The reign of West coast Soros-funded prosecutors may be ending
The Black Lives Matter movement, using the springboard of George Floyd's self-induced drug death while in police custody, managed to convince innumerable Democrats that our criminal justice system was too mean to criminals. So, in November 2020, Angelenos elected George Gascón, and, in November 2019, San Franciscans elected Chesa Boudin (who filled the seat Gascón vacated when he headed to L.A.), at least one of whom got funding help from George Soros. Now both are facing recall votes with strong citizen support.
The thing about Gascón and Boudin is that, unlike Biden, who pretended to be "normal" and moderate, Gascón and Boudin made no bones about their hard-left approach to managing prosecutions in the left coast's two major cities. (And yes, most other cities are bigger than San Francisco, but it's still one of the most recognizable cities in the world, which gives it cachet.) Citizens in those Democrat enclaves elected them anyway.
When Gascón was the San Francisco D.A., he pushed to end cash bail, which was followed by a huge increase in property crimes. Gascón helped author Prop. 47, which reduced many crimes from felonies to misdemeanors. While it did indeed reduce the number of African-Americans arrested for felonies, it did not reduce the number of crimes committed across California. In fact, the opposite happened.
With that record, it was pretty clear what Gascón would do to Los Angeles if he got elected. Still, after a whole bunch of wealthy San Francisco Bay Area leftists poured money into his campaign (although Soros outspent them all), Los Angeles citizens, undoubtedly gripped in the emotional fallout from George Floyd's self-induced death, voted Gascón into office.
Since then, they've paid the price for that bit of stupidity. Gascón announced an across-the-board refusal to seek cash bail for certain offenses; released many who were currently in jail because they couldn't pay bail; re-evaluated all sentences for which prisoners had already served 20 years, no matter the crime; refused to seek the death penalty, no matter the crime; and refused to charge any juveniles as adults — again, no matter the crime.
It was that last that garnered the most press. In 2014, when he was two weeks away from turning 18, James Tubbs molested an 8-year-old girl. He was finally arrested at age 26. The bearded Tubbs promptly announced he was a woman named Hannah. Gascón insisted that Tubbs be tried as a juvenile female. Thanks to Gascón's new rules, the 26-year-old male Tubbs will spend two years in a juvenile facility for girls.
Even the prosecutors working under Gascón are agitating against him, and, in February, a recall movement began. This effort, the second attempt, may be the one that works. According to the organizers, not only have they raised $3.5 million, but they've already collected 125,000 signatures of the 566,857 they need by July 6 to get his recall on the ballot.
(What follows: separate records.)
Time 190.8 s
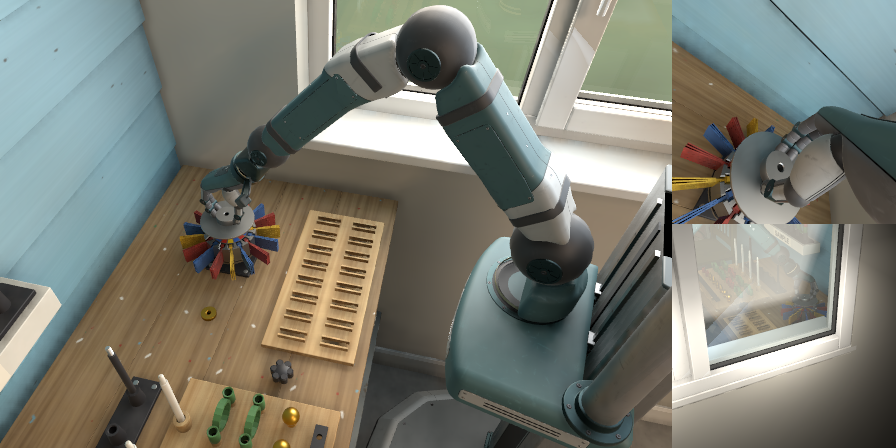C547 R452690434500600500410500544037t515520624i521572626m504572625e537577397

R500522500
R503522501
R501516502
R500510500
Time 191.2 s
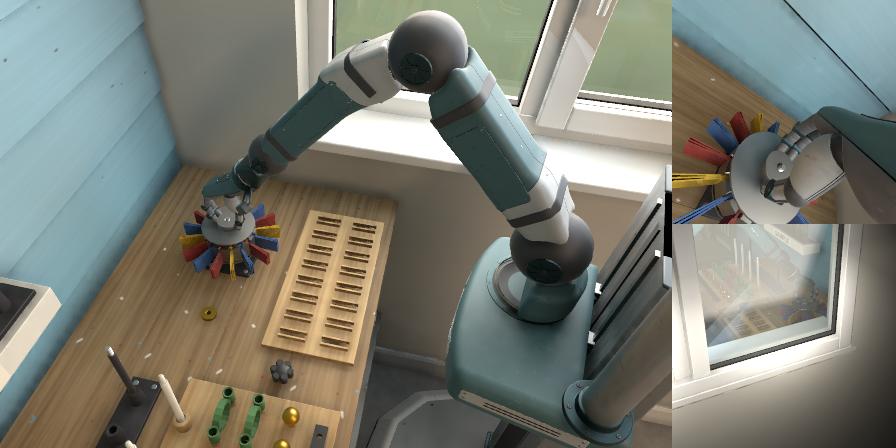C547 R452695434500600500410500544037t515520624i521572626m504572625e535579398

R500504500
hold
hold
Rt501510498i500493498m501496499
Image: George Gascón and Chesa Boudin.
Things are no better in San Francisco for Chesa Boudin, a man descended from a long line of Marxists. His parents were members of the militant leftist Weather Underground and were convicted of felony murder. Boudin's mother, Kathy Boudin, paroled in 2003, promptly became a professor at Columbia, which helps explain why America's colleges and universities are insane and need to lose all federal funding. His father, David Gilbert, just got out of jail in November and apparently hasn't yet landed a university gig. Boudin was then raised by Bill Ayers and Bernardine Dohrn, also academics and Obama's buddies.
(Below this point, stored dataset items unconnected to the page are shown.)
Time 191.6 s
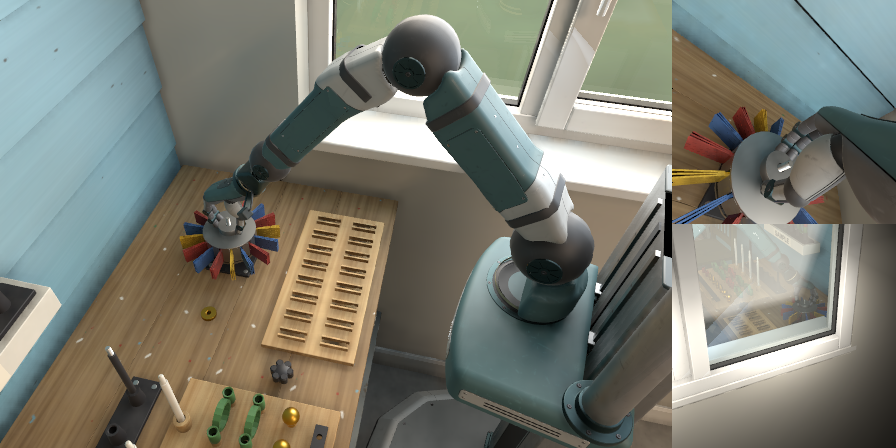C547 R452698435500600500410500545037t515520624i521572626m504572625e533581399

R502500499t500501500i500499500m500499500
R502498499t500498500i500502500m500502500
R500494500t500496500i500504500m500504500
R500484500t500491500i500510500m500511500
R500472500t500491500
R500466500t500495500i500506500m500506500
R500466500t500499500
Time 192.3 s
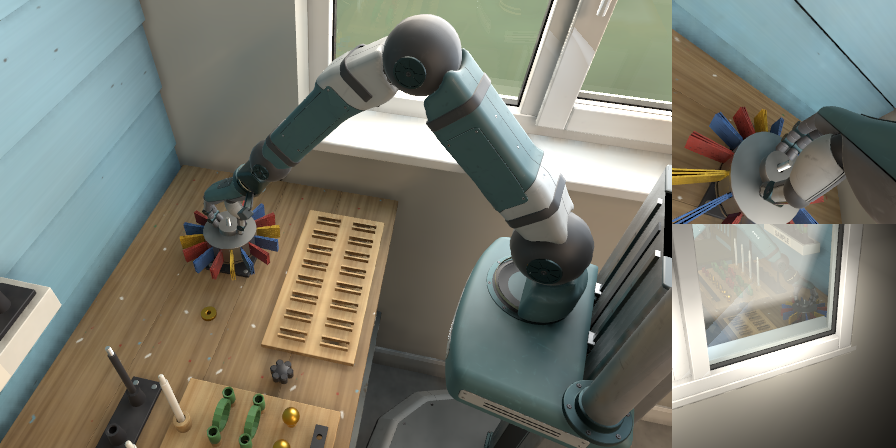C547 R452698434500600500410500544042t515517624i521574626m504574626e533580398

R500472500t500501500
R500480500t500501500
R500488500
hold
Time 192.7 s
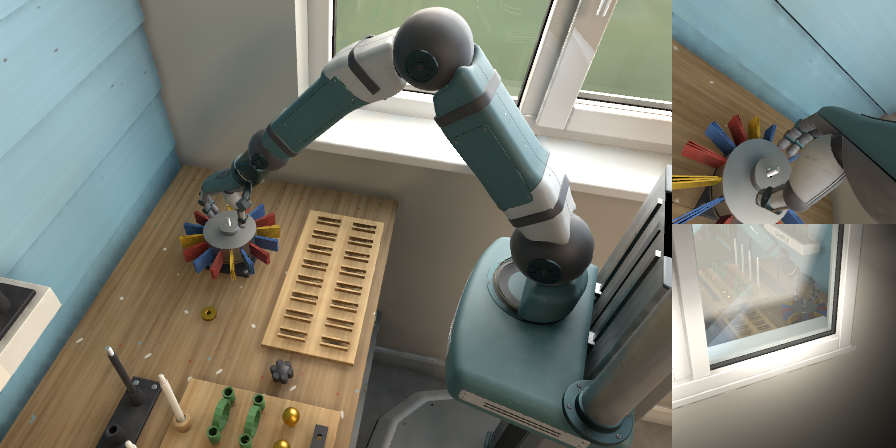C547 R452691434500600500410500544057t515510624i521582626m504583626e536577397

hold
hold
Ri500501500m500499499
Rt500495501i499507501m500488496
So again, voters knew what they were getting with Boudin: the complete abandonment of criminal justice. Just as Gascón did, Boudin announced all sorts of policies that would make it harder to prosecute criminals. Consistent with leftist principles, he did away with cash bail and, instead, has prosecutors decide how risky the person arrested was. And again, like all leftist prosecutors, Boudin routinely released repeat offenders. On his watch, crimes have shot up.
He's also just bad at his job. Judges have expressed dismay over how the D.A.'s office was run because of constant turnover, missed deadlines, the failure to turn over exculpatory evidence, and other carelessness. And when the inevitable recall campaign began, two of his former prosecutors joined it. As with Gascón, the first recall didn't make it to the ballot, but a second effort succeeded, with Boudin's recall coming for a vote in June.
Just as Gascón's foes are optimistic, so are Boudin's — especially because of a newly released poll showing that 68% of San Francisco voters support recalling Boudin, 74% think badly of him, and 61% believe he "is responsible for rising crime rates in San Francisco, especially burglaries and thefts."
The poll was commissioned by recall organizers, but they used a reputable Bay Area polling company. This election is also coming on the heels of the election removing radical activists from the San Francisco School Board. All this suggests that even San Francisco's famously leftist citizens have reached their tipping point.
It's to be hoped that thoughtless Democrats who like to virtue-signal will have learned their lessons from the disastrous reign of leftists in federal and state offices, but, sadly, I doubt it.